Protein sequence similarity searches are most powerful when they are used to infer sequence homology by identifying statistically significant sequence similarity. Homologous sequences are thought to share a common ancestor; i.e. at some point in evolutionary history, there was a single protein sequence, which, through processes of speciation or gene duplication and divergence, produced the two homologous sequences we see today.
The inference of homology ---
common ancestry --- is the most powerful conclusion that one can draw
from a similarity search because homologous proteins share similar
three-dimensional structures. This can be seen in Fig. 1, where the
structures of three members of the serine protease superfamily are
shown. Two of these proteins, bovine chymotrypsin and
S. griseus trypsin, share strong sequence similarity while
the third related sequence, S. griseus protease A, does not
share significant similarity (E()< 66) yet the protein has a very
similar structure. Thus, as will be seen throughout this chapter,
homologous proteins need not share statistically significant, or even
detectable, sequence similarity.
Fig. 1 - Expectation values (E()), percent identity, the length of the alignment are shown with respect to bovine trypsin. The last two numbers report the length of the alignment and the length of the library sequence whose structure is shown.
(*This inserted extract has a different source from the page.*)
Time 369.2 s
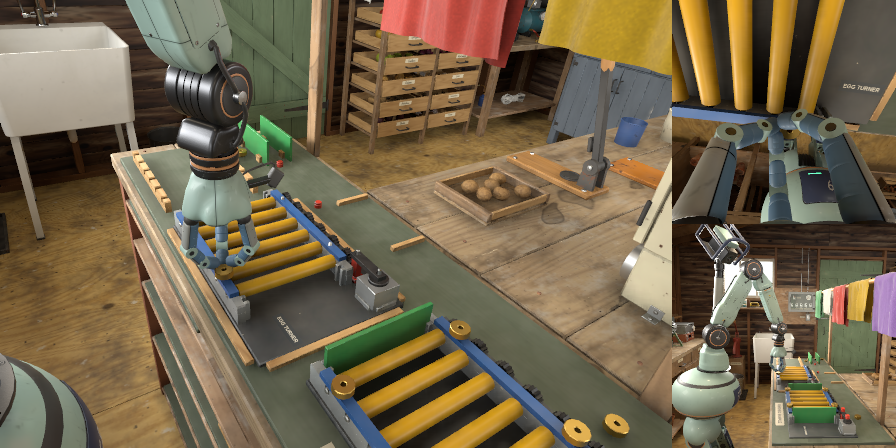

We infer that S. griseus Protease A (Fig. 1) is homologous to serine proteases because (1) they share very similar three dimensional structures and (2) they have similar functions. The first criterion is the most important - many homologous proteins perform different functions. However, as is clear in both this example and Fig. 3, often homologous proteins do not share significant sequence similarity. Thus, the inference of homology can be based on sequence similarity, but the converse is not true. Distantly related, homologous proteins need not share significant sequence similarity.